Fig. 5. The comparison of TP53 and EGFR mutation rates between CN and U.S.

a, b The mutation rates of TP53, derived from the 20 most common cancer types, were compared between CN and U.S., respectively. p = 0.6994 (unpaired t test, two-tailed, t = 0.3891, df = 38; F test: F = 1.379, DFn = 19, Dfd = 19, p = 0.4899), CN _ Mean±SE = 0.4003 ± 0.07017 (n = 20), U.S. _ Mean ± SE = 0.3644 ± 0.05975 (n = 20), 95% confidence interval −0.1508 to 0.2225. c The mutation rates of EGFR were visualized and compared in 20 cancers from CN and U.S. cohorts. d, e In LUAD, the mutations rates of KRAS and EGFR between Chinese and U.S. patients were compared with respect to gender and smoking status. f Comparison of the top 50 mutated genes from Chinese (n = 676) and U.S. (n = 191) female LUAD non-smokers, the difference was not statistically significant (NS), p = 0.7221 (unpaired t test with Welch’s correction, two-tailed, t = 0.3568, df = 88; F test: F = 2.007, DFn = 49, Dfd = 49, p = 0.0163), CN _ Mean±SE = 0.05003 ± 0.01532 (n = 50), U.S. _ Mean ± SE = 0.04334 ± 0.01081 (n = 50), 95% confidence interval −0.03064 to 0.04402. g The accumulated mutation rates of KRAS (d) and EGFR (e) in CN and U.S. cohorts, respectively. h The spatial distribution of EGFR mutations in Chinese lung adenocarcinoma patients as female non-smokers visualized with a lollipop graph. Source data are provided as a Source Data File.

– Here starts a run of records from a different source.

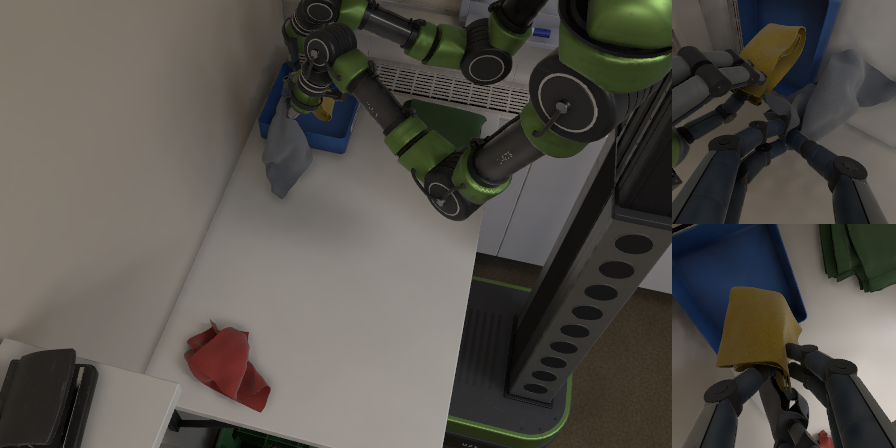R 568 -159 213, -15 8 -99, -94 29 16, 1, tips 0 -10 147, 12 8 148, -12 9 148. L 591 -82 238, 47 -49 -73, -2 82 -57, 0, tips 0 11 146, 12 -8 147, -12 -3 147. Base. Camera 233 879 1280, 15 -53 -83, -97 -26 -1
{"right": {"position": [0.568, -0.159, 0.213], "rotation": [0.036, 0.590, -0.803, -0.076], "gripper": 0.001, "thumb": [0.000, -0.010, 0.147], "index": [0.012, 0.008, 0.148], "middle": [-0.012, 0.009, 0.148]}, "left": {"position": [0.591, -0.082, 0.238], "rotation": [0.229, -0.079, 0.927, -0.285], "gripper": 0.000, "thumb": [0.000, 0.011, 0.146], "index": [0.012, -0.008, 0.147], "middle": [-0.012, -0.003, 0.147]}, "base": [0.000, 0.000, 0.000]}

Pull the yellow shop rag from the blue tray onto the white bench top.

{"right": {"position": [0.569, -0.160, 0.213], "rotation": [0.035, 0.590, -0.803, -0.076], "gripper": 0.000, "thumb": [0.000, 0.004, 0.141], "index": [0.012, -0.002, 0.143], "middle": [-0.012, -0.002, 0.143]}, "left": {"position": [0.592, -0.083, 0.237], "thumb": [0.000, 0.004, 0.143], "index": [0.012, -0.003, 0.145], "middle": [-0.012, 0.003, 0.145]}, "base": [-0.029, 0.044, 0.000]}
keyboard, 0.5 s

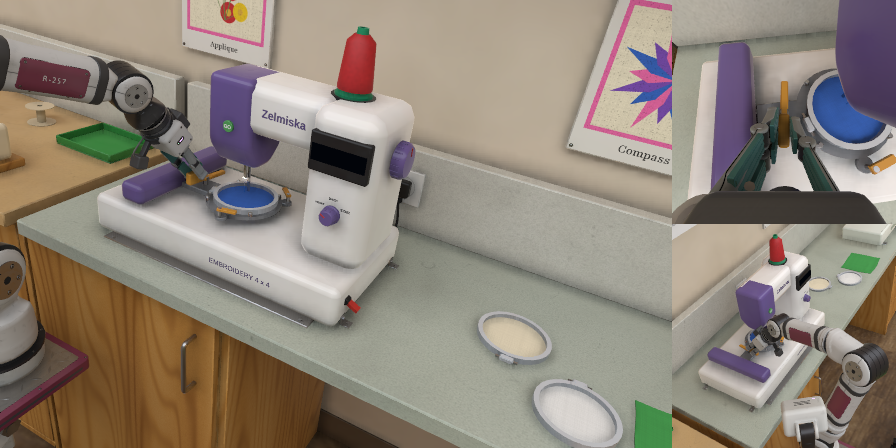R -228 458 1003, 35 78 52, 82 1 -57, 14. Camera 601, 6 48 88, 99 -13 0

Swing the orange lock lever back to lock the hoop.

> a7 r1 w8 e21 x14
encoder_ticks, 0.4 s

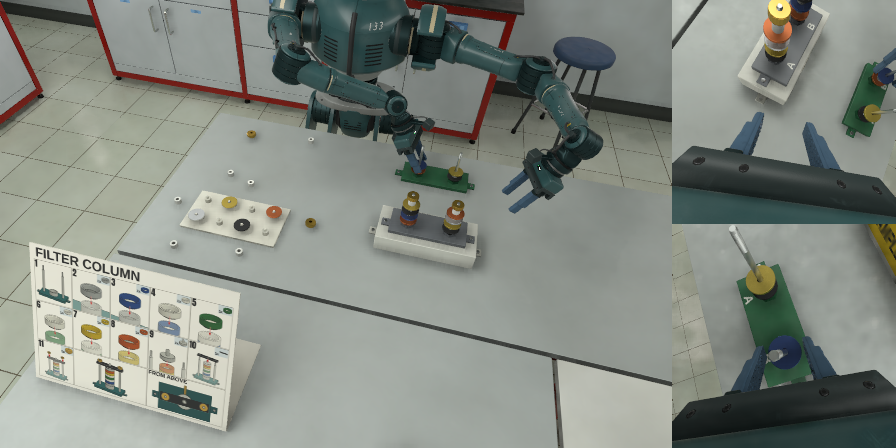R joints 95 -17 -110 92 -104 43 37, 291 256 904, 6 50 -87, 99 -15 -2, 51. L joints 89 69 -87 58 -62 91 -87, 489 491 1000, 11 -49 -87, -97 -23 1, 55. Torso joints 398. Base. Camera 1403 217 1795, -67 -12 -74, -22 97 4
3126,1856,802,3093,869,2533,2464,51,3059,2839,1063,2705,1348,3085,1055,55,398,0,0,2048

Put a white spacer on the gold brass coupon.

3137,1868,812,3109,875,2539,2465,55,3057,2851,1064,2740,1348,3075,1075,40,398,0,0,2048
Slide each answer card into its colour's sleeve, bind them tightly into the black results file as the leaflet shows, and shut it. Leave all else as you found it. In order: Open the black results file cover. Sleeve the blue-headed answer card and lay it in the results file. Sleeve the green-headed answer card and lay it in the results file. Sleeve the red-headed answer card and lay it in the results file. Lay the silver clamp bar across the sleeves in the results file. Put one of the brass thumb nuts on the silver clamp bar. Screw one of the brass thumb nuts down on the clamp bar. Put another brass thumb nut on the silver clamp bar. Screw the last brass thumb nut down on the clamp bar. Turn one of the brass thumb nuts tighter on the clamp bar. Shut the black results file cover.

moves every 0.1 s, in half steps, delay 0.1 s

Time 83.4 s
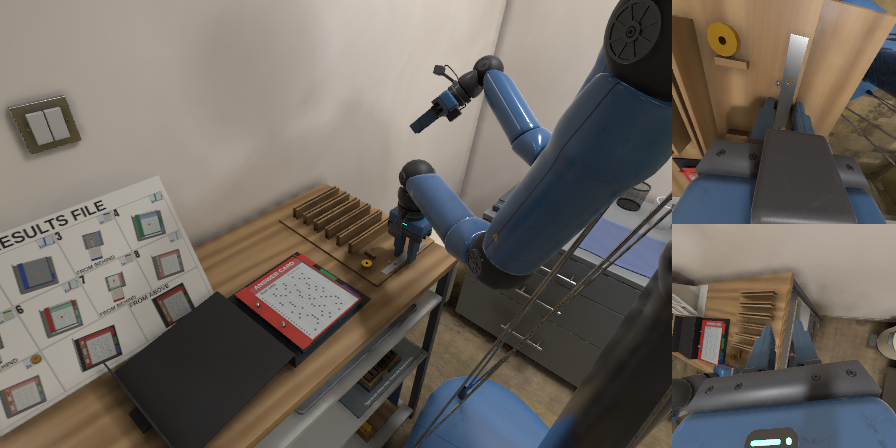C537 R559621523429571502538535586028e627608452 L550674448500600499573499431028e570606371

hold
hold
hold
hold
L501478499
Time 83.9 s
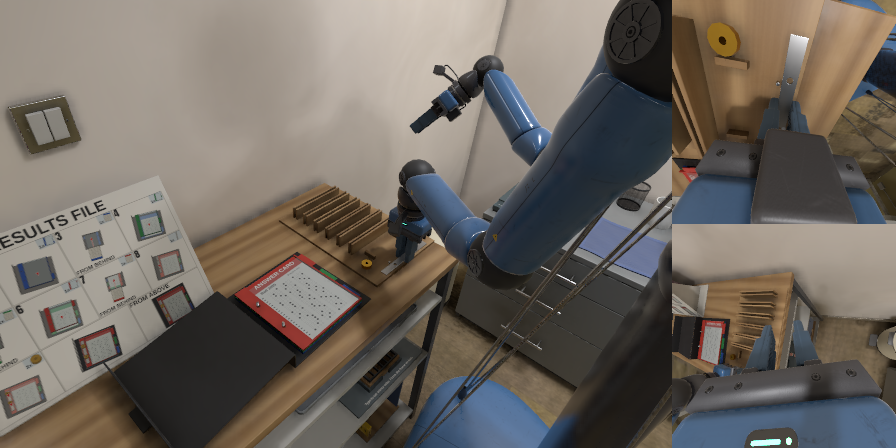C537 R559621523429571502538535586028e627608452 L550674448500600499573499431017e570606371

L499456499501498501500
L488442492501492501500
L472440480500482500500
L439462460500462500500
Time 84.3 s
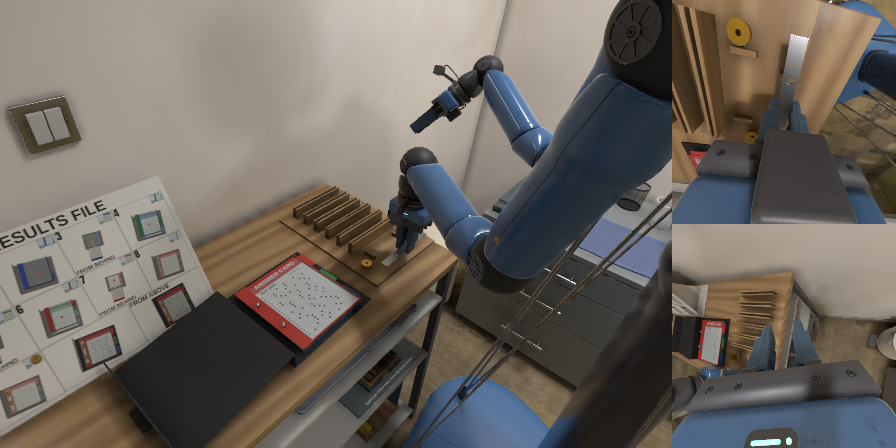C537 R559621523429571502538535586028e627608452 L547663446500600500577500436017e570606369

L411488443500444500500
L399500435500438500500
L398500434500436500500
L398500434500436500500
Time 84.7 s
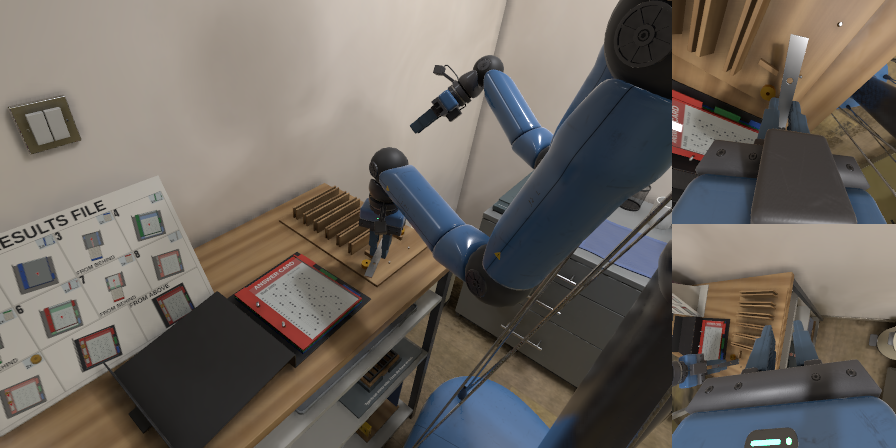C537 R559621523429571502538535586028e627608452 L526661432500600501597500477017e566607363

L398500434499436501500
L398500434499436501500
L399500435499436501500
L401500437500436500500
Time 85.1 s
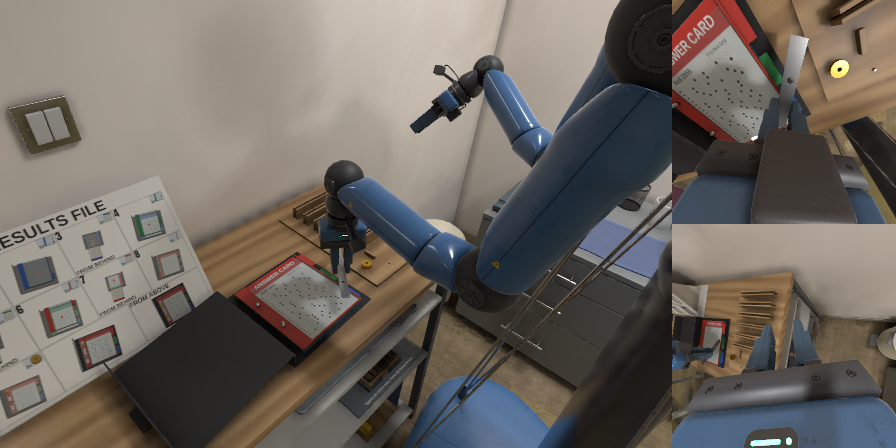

Fig. 6. Mutational signature analysis of lung adenocarcinoma, skin cutaneous melanoma, and papillary thyroid carcinoma in CN and U.S.

a, b The mutation signature derived from the mutational spectra across the top 50 mutated genes in China (LUAD_CN, n = 550) and U.S. (LUAD_U.S., n = 57) female non-smokers. c–f The mutation signatures of skin cutaneous melanoma (SKCM_CN, n = 21; SKCM_U.S., n = 225) and papillary thyroid cancer (PTC_CN, n = 67; PTC_U.S., n = 104) derived from the mutational spectra of the top 50 mutated genes in the Chinese and U.S. patient cohorts, respectively. Source data for mutational signature analysis are provided in Supplementary Software 1.